In a telephone interview, Seager said that doesn’t mean there would be dust storms like those of the 1930s Dust Bowl, because conditions at that time were also complicated by poor agricultural practices. But he said the reduction in rainfall could be equivalent to those times when thousands of farmers abandoned their parched land and moved away in search of jobs.

Currently, the majority of water in the Southwest is used in agriculture, but the urban population of the region is growing and so the water needs of people are growing as well, he explained.

“So, in a case where there is a reduced water supply, there will have to be some reallocation between the users,” Seager said. “The water available is already fully allocated.”

He said feels that adjustments can be made to deal with the change, perhaps by withdrawing some land from production and by conserving water in urban areas.

“But it’s something that needs to be planned for,” Seager said. “It’s time to start thinking how to deal with that.”

Jonathan T. Overpeck, director of the Institute for the Study of Planet Earth at the University of Arizona, said the finding “agrees with what is already happening in the Southwest, and will be further complicated by the already declining spring snowpack due to warming.”

“These are scary results, but scary in part because they are results of well thought-out scientific work by a large number of strong scientists,” said Overpeck, who was not part of the research team.

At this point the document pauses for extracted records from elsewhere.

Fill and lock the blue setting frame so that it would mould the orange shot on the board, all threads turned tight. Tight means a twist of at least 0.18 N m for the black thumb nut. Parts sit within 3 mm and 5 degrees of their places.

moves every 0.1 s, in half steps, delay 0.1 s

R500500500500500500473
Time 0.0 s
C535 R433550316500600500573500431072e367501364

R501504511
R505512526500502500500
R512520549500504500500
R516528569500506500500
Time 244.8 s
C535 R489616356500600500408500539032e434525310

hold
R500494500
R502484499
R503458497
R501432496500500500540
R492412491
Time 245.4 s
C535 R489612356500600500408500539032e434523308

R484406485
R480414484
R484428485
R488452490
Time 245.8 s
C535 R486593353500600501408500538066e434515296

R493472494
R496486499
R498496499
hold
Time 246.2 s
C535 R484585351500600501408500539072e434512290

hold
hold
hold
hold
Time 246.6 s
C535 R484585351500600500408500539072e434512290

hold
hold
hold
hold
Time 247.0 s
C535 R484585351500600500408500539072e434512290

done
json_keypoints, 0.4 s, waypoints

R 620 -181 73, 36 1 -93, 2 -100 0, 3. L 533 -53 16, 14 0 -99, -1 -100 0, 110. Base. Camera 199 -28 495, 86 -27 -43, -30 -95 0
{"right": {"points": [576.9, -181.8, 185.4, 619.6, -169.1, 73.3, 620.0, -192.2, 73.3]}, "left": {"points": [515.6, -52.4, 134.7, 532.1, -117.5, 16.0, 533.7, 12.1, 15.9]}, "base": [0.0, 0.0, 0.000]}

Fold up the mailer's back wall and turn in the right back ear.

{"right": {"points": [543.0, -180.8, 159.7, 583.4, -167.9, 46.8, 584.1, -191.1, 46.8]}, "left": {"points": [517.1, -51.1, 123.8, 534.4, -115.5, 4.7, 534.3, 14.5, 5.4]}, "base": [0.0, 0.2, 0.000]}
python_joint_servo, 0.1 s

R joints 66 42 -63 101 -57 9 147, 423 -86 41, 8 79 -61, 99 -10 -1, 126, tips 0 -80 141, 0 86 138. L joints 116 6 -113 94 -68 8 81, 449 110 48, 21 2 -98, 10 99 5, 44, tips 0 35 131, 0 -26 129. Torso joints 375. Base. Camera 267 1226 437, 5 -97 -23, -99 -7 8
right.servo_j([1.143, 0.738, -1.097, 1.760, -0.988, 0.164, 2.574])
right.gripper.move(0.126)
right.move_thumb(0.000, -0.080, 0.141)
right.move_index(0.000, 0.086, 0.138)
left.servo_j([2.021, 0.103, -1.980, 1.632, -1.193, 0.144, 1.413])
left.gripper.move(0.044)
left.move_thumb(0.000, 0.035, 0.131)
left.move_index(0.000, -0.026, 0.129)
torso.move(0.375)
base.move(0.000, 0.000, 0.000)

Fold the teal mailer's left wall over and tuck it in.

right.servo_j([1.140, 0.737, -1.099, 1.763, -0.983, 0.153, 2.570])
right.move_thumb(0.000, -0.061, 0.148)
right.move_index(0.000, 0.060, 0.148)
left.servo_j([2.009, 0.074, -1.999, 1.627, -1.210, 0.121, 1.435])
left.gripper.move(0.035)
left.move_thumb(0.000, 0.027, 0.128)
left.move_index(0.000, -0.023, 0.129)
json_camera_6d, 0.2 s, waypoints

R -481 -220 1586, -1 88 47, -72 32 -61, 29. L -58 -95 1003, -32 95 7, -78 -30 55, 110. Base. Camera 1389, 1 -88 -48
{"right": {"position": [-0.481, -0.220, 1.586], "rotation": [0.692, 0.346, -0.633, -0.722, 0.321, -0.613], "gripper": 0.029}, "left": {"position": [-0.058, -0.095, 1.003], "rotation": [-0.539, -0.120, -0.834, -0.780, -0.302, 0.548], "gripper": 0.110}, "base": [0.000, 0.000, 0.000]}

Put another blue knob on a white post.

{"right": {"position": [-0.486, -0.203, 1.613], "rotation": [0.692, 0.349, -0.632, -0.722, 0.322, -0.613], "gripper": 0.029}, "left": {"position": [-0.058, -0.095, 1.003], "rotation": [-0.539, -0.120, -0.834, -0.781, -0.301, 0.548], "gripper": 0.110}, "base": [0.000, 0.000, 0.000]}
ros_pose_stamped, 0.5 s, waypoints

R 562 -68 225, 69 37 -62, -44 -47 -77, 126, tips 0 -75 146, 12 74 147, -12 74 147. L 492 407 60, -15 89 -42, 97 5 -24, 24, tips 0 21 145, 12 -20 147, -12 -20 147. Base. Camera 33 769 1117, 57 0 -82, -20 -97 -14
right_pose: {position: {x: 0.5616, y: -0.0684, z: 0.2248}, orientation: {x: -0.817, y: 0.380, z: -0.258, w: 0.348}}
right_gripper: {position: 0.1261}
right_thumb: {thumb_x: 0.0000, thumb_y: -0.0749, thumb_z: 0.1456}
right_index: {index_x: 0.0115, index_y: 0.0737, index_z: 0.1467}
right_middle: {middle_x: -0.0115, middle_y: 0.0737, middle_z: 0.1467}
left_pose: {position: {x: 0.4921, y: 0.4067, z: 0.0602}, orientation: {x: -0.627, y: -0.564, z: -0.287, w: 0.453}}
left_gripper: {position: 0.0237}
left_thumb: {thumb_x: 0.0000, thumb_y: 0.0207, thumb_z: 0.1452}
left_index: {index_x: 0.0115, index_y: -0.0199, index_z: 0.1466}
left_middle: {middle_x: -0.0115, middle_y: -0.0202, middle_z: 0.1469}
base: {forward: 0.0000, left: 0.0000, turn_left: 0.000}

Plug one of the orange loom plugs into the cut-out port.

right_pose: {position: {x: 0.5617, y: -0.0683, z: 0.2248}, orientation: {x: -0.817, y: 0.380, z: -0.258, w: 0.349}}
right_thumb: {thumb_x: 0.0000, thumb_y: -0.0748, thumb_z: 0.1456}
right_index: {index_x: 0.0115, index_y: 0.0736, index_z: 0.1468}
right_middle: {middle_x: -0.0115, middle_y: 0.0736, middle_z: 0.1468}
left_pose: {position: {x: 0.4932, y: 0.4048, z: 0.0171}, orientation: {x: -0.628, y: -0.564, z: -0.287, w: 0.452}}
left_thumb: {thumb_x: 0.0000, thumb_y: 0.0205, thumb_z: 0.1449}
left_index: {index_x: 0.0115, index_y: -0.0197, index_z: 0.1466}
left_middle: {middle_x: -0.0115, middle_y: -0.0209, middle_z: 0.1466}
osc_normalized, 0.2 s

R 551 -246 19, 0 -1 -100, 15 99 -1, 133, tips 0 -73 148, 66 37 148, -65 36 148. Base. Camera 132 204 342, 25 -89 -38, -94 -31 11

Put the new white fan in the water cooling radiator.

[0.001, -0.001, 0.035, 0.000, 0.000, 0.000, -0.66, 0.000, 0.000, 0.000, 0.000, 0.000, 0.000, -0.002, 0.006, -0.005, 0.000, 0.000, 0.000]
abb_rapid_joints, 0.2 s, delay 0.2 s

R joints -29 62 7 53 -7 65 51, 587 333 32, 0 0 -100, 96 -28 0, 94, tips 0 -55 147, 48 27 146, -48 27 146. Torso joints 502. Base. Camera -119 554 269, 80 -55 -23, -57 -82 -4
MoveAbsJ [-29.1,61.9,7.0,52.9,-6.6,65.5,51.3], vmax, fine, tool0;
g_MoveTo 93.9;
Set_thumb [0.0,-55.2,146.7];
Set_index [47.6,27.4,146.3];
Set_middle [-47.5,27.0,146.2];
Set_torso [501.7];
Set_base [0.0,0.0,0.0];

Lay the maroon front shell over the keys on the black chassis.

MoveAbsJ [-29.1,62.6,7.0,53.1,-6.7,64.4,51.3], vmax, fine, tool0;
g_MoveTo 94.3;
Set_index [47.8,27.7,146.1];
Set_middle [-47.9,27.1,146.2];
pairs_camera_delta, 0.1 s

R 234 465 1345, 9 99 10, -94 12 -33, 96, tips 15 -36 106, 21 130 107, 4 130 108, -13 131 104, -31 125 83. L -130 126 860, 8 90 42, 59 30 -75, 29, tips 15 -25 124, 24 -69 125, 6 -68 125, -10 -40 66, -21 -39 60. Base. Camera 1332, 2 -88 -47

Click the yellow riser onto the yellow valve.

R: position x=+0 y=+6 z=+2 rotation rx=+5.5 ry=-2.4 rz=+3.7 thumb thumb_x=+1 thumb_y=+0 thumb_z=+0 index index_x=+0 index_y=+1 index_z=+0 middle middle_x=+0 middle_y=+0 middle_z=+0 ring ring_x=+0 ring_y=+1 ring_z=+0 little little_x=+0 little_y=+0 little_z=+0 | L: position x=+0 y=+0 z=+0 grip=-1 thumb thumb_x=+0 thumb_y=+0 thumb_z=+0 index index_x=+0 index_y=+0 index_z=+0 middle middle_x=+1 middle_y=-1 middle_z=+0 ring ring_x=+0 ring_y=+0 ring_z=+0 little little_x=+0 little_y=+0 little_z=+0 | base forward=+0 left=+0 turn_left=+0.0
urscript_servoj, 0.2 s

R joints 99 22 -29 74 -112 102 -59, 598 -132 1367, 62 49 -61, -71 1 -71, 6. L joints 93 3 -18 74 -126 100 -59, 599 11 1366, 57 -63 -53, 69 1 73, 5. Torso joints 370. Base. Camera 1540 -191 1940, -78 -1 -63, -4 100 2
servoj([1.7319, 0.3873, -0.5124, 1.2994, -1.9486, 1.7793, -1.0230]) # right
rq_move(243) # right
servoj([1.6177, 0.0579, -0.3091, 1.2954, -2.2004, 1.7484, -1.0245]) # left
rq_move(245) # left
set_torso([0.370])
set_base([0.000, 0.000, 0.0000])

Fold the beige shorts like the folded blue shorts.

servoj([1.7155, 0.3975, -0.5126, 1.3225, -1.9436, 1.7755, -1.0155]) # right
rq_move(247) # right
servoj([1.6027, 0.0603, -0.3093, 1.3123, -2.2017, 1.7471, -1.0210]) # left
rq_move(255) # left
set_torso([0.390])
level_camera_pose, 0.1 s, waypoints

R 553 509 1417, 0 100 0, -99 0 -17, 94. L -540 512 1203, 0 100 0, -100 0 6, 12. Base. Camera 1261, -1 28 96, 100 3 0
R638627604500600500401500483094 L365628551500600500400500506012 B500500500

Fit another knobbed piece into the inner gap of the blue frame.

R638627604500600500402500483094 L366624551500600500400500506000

In other reports in this week’s issue of Science:

  • Researchers led by Alan Gange of the University of London reported that as a result of warming temperatures some species of mushrooms and toadstools in southern England have begun to fruit twice a year rather than just once. They found that some species that previously only fruited in October now also fruit in April. In addition, the length of the fruiting period has grown over time and in the last decade alone it has more than doubled, they found.
  • Deep waters in the North Atlantic some 125,000 years ago were warmer than they are now and may have helped melt the Antarctic ice sheets, according to researchers led by Jean-Claude Duplessy of the Laboratory of Climate and the Environment of Institute Pierre Simon Laplace outside Paris. Deep North Atlantic water flows south and then rises to the surface near Antarctica. The researchers said that current warming climate trends indicate similar conditions to that period could occur in the next couple of centuries.

This report was supplemented by information from MSNBC.com.